Сергей нехотя поднялся, шаркая тапочками по линолеуму.
— Да иду, иду. Кому там не спится…
Ира краем уха слушала, как муж снял трубку.
— Алло? Да, пап, привет. Что-то случилось? — голос Сергея мгновенно изменился. Исчезла расслабленность, спина напряглась, стала прямой, как струна.
Пауза. Долгая, тягучая пауза, во время которой Ира слышала только гудение холодильника и далекий шум машин за окном. Она видела, как лицо мужа сереет, теряет краски, словно из него выкачивают жизнь.
— Как съезжать? — тихо переспросил он. — Пап, сейчас август. Тридцатое число. У Вани школа через два дня… Куда? В ипотечную? Там же голые стены, пап. Там даже унитаза нет толком.
Ира замерла. Сердце гулко ухнуло куда-то в желудок.
— Я понимаю, что Вите надо… Но почему сейчас? Пап, мы же договаривались, что до зимы хотя бы… Алло? Пап?
Сергей медленно опустил трубку. Он стоял, глядя на телефонный аппарат, будто тот превратился в ядовитую змею.
— Что? — Ира подошла к нему, коснулась плеча. — Сережа, что он сказал?
Муж повернулся. В его глазах стояла такая растерянность и боль, что Ире захотелось выть. Так смотрят побитые собаки, которые не понимают, за что хозяин ударил сапогом.
— Отец сказал освободить квартиру. Срочно. Витька едет. Ему, видите ли, нужно устраивать личную жизнь и карьеру в городе. Путевка в жизнь, понимаешь?

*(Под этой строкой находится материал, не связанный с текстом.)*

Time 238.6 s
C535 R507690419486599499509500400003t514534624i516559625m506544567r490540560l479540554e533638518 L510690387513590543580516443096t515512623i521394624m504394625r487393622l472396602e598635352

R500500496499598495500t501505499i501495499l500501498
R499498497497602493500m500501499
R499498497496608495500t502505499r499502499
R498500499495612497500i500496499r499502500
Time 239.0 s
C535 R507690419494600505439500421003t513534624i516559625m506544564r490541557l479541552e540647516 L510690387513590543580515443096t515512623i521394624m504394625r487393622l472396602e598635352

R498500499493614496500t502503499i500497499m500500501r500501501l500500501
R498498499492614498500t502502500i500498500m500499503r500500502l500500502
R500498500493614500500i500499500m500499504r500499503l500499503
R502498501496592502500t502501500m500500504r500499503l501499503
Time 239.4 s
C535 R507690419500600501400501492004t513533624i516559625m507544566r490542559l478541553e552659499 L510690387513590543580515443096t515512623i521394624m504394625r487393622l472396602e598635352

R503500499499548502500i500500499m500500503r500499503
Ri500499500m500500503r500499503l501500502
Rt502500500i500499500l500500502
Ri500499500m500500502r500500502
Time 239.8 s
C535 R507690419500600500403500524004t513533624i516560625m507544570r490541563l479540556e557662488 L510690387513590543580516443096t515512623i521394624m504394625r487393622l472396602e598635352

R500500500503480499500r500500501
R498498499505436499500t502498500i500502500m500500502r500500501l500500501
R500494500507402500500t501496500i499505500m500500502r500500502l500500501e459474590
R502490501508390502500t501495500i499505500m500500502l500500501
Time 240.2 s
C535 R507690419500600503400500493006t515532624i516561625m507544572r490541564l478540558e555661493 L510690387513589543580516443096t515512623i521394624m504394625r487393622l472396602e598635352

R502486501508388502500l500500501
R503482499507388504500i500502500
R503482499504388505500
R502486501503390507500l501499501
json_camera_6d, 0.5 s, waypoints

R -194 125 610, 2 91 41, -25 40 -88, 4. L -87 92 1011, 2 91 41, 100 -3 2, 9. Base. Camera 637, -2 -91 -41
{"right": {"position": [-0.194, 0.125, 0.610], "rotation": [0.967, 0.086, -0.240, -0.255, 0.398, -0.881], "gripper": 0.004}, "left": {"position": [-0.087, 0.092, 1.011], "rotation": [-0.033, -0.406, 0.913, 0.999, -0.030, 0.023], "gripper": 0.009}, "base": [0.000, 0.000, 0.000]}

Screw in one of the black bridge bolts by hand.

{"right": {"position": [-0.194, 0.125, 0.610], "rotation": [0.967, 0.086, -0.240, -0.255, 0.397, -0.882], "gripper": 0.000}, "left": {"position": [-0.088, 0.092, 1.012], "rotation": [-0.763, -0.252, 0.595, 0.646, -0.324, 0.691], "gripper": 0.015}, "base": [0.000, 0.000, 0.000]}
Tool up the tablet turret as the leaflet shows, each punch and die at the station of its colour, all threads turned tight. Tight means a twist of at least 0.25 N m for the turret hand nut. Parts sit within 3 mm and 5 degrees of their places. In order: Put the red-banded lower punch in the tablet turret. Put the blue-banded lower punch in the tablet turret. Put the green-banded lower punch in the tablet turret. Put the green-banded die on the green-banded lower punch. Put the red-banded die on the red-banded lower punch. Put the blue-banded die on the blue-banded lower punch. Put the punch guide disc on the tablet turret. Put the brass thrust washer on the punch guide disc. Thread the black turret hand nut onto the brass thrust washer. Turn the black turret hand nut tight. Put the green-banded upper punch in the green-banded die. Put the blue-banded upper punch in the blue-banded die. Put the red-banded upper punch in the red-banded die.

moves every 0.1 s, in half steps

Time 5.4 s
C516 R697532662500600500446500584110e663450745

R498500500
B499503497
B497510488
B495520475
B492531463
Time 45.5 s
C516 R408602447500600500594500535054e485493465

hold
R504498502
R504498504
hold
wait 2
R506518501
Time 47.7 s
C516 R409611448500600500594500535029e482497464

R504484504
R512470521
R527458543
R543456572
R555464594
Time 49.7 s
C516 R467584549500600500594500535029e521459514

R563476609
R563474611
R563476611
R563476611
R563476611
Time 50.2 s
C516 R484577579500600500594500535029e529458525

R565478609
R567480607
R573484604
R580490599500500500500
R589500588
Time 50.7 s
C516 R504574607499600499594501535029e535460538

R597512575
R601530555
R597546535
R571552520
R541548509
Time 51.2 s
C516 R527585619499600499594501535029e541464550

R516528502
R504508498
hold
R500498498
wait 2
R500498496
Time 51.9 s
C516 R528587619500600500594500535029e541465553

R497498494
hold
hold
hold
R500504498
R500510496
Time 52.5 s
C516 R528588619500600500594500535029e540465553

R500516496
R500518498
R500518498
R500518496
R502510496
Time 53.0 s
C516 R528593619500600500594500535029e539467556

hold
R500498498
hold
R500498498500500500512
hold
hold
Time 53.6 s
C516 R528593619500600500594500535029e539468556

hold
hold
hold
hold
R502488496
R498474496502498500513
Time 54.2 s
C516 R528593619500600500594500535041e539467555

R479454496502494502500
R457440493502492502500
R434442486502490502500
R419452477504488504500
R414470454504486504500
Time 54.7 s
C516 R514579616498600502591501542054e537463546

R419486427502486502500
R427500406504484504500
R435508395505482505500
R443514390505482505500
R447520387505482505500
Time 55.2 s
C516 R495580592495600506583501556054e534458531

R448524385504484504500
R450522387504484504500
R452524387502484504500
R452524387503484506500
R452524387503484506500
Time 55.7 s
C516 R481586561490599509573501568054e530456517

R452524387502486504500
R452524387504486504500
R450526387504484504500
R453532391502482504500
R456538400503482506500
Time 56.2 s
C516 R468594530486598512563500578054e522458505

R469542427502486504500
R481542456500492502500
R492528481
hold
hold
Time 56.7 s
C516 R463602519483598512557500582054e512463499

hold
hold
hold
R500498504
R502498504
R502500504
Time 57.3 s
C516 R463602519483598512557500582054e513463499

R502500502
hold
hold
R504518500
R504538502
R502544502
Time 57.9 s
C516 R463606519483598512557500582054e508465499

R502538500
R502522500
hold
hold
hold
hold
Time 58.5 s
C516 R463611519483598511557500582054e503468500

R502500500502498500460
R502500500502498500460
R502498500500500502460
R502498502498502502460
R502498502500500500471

— В смысле — срочно? — Ира почувствовала, как внутри закипает злость. — Завтра первое сентября! У ребенка линейка! У нас там, в Новом Городке, конь не валялся! Мы же планировали ремонт только начать!
— Ему плевать, Ир, — Сергей опустился на табурет и обхватил голову руками. — Он сказал: «Квартира моя, я решаю. Вите нужнее. А вы… вы справитесь, вы взрослые».
Ира смотрела на мужа и вспоминала последние десять лет. Десять лет они жили в этой «однушке», которая досталась свёкру от бездетного брата. Жили тихо, не отсвечивали. Сделали косметический ремонт, поменяли сантехнику. Платили исправно коммуналку, ни копейки у родителей не брали. Наоборот, тащили всё туда, в родительский дом.
Помнила, как покупали ту стиральную машинку. «Индезит», дорогая, с сушкой. Свекровь тогда охала: «Ой, да зачем такая роскошь!». А Витька, младшенький, любимчик, стоял рядом, грыз яблоко и ухмылялся: «Норм аппарат, чё. Хоть стирать руками не надо будет».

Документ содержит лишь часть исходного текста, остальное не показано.